Fernando, que apesar de distante, mostrara no filme apenas sinais de amistosidade até o momento, mudou. Depois do instante na casa, também está revestido desse mistério insolúvel que engloba violência, morte e política que é incompreensível para Ana. E por isso, ao vê-lo em sua alucinação como o monstro, seus dentes batem sem parar, já que aquilo que lhe está mais próximo também não pode ser explicado ou compreendido. Tanto seu pai quanto sua irmã Isabel parecem ser feitos de um material diferente que o dela. Mistérios cercam a pequena Ana, incapaz de digerir tudo o que lhe está sendo jogado de uma só vez.
Mais tarde, Ana é localizada e trazida para sua casa, em choque. Não come, não dorme, não vive. Mas, segundo o médico, essa fase vai passar. Foi uma experiência traumática, mas às vezes é das experiências traumáticas que os maiores ensinamentos são transmitidos e as maiores transformações se completam.

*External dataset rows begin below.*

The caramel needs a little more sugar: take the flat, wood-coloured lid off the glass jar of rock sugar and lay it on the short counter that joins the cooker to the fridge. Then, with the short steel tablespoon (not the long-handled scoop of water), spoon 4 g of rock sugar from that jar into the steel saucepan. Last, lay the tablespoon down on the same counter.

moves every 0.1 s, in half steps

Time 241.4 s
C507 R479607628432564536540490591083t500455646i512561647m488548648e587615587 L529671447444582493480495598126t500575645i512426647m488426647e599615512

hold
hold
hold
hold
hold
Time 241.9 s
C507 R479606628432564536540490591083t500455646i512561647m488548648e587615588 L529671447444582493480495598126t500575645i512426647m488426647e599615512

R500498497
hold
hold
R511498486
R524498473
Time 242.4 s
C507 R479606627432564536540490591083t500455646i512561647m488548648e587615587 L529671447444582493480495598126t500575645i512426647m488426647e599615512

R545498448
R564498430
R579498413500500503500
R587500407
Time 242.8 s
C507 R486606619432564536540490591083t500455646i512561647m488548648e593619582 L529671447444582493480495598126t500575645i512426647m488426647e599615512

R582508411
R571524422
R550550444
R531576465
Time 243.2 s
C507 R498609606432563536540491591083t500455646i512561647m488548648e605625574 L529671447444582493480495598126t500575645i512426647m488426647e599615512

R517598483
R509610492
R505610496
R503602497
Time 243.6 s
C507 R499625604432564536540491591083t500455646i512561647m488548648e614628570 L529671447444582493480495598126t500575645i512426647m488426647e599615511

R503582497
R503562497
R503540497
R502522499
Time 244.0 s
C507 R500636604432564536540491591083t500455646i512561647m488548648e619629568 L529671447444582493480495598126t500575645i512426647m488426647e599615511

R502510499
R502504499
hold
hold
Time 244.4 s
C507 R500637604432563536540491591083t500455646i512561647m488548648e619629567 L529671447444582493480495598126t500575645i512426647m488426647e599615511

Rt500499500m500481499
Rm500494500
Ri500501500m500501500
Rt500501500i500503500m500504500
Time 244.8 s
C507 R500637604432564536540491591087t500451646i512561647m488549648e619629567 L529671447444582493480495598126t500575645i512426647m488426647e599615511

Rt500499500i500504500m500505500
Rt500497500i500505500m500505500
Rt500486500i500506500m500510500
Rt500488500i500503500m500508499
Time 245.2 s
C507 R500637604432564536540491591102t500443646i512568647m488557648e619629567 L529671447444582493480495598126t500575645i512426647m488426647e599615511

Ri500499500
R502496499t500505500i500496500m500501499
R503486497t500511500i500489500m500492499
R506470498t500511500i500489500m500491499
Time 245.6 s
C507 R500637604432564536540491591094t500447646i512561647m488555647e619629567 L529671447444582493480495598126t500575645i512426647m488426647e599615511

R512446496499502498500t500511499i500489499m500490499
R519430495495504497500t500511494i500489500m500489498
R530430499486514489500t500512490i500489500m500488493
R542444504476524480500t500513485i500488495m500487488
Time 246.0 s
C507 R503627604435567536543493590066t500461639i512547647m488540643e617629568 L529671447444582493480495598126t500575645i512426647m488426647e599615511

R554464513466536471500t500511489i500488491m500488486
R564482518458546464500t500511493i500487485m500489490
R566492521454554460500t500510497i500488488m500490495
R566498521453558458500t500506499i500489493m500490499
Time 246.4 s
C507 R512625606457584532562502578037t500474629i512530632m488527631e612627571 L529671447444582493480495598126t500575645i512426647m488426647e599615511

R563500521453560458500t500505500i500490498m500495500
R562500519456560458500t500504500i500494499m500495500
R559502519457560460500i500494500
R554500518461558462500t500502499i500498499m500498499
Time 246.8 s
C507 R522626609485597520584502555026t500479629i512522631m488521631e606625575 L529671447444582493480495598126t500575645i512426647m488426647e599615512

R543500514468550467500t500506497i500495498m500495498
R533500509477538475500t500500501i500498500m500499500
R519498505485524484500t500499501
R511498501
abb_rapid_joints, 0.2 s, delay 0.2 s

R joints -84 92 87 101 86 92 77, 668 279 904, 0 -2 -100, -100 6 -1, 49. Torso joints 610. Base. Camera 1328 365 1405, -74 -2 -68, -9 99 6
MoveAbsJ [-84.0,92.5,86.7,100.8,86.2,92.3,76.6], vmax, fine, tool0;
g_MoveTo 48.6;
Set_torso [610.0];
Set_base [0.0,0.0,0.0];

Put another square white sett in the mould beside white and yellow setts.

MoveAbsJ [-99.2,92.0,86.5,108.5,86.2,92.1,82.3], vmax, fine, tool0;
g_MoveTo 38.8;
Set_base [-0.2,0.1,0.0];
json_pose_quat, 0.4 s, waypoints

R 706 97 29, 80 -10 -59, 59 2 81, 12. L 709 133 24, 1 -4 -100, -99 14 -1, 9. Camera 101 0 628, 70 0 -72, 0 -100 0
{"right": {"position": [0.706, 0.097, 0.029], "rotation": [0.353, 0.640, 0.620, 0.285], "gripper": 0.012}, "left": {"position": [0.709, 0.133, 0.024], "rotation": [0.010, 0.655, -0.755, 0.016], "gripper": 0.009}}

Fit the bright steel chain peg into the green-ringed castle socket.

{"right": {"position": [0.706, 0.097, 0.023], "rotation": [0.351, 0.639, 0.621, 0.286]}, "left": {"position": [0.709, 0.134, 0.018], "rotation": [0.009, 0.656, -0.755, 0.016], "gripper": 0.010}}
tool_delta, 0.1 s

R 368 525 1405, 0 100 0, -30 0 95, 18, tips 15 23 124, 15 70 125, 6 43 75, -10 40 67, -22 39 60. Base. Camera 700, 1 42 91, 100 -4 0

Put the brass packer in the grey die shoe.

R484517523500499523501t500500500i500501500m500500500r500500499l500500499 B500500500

Afinal, na última sequência do filme, Ana sai de sua cama, abre as portas envidraçadas do quarto e fala, quase que para si mesma: "Soy Ana." Ela está pronta para receber o monstro de Frankenstein de bom grado. Não é mais curiosidade e sim aceitação.
Aceitação do mistério que todas as coisas ao seu redor possuem. Simbolizadas através da figura do monstro, um símbolo tão amplo e bem desenvolvido que suscita associações múltiplas do começo ao final do filme.